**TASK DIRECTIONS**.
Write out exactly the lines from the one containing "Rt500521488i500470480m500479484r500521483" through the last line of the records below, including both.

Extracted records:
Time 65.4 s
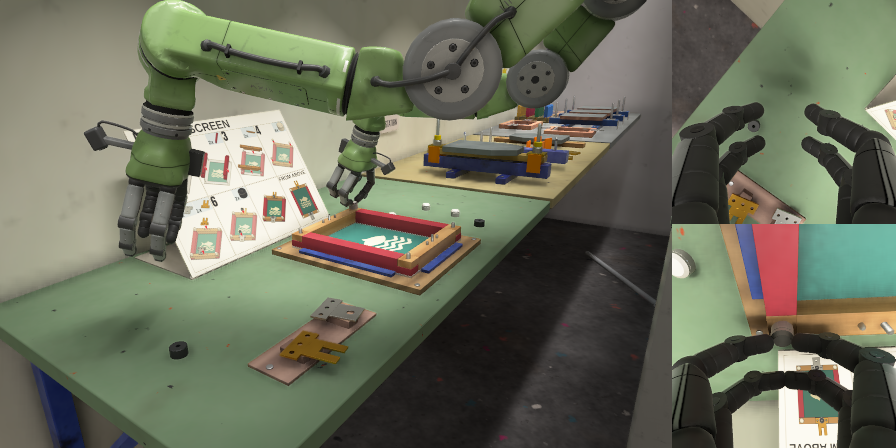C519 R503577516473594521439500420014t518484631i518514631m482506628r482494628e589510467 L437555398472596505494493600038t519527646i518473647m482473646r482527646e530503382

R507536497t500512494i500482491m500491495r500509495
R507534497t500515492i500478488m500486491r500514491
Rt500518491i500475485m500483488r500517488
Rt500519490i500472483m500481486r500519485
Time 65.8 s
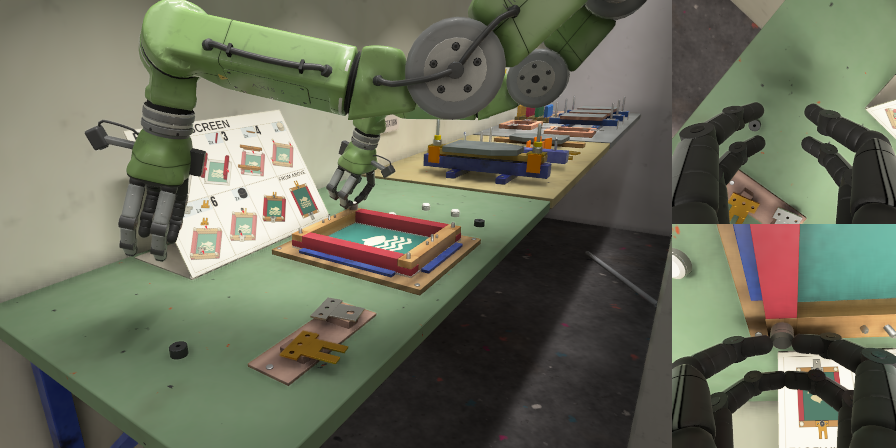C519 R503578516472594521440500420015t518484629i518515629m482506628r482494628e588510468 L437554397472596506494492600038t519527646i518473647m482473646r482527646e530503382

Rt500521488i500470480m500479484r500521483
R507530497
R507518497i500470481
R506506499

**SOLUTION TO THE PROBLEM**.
Rt500521488i500470480m500479484r500521483
R507530497
R507518497i500470481
R506506499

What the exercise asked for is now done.